The International Verapamil/Trandolapril Study (INVEST) demonstrated comparable efficacy between verapamil SR and atenolol antihypertensive treatment strategies for clinical outcomes and blood pressure (BP) control in hypertensive patients with coronary artery disease (N = 22,576). Effects of these antihypertension strategies on mood-related issues are not well understood.

Objectives:

The objectives of this study were 1) to compare depressive symptoms by strategy and 2) to identify predictors of depressive symptoms in INVEST patients after 1 year of follow up.

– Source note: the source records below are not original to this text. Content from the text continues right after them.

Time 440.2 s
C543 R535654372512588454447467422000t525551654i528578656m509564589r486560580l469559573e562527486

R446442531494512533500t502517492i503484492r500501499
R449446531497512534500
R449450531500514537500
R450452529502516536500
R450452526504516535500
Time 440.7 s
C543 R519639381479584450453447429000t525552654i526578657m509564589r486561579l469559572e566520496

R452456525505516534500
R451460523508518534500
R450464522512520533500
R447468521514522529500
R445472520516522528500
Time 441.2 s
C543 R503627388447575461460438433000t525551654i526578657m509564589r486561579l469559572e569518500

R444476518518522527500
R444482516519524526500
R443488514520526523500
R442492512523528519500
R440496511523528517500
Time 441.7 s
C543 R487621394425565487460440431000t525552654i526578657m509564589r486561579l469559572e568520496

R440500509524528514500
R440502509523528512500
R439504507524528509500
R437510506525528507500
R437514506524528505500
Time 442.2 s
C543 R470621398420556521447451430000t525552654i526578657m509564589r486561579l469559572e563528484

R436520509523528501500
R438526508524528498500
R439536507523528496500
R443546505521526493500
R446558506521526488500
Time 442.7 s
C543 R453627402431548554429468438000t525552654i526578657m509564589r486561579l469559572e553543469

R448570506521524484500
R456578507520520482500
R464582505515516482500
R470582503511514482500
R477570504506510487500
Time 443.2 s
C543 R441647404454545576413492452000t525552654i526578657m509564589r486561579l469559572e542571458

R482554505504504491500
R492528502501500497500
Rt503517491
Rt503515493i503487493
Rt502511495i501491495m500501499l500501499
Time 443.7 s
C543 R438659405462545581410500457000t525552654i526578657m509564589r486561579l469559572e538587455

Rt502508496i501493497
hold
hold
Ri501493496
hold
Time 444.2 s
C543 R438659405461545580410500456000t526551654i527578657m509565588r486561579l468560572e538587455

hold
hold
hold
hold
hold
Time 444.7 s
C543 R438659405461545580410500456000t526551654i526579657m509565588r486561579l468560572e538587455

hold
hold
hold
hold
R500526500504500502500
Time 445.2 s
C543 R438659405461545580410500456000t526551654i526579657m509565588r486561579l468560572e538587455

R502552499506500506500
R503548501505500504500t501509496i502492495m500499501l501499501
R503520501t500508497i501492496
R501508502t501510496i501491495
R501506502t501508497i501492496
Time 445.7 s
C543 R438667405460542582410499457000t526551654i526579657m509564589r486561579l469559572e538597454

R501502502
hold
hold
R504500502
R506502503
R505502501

Design, Setting, and Patients:

Depressive symptoms were assessed in a subset (N = 2317) of consecutively randomized U.S. patients enrolled between April 1, 1999, and October 31, 1999. Patients were mailed surveys after randomization and after 1 year of treatment.

Intervention:

Patients were assigned to either a verapamil SR or atenolol strategy to achieve Joint National Committee on Prevention, Detection, Evaluation, and Treatment of High Blood Pressure BP goals. Trandolapril and/or hydrochlorothiazide were recommended as add-on agents.

Main Outcome Measure:

Depressive symptoms were measured by the Center for Epidemiologic Studies–Depression (CES-D) scale.

Results:

CES-D scores improved 1.45 points (p < .001) after 1 year in patients assigned to the verapamil SR strategy, whereas a nonsignificant improvement was observed in patients assigned to the atenolol strategy (0.27 points, p = .44). Predictors of higher depressive symptoms were higher baseline CES-D score (p < .001), history of depression diagnosis (p = .03), history of stroke (p < .001), and assignment to the atenolol strategy (p < .001).

Conclusions:

A verapamil SR strategy is a viable alternative to beta-blocker therapy for hypertensive patients with coronary artery disease, especially those at risk of depression.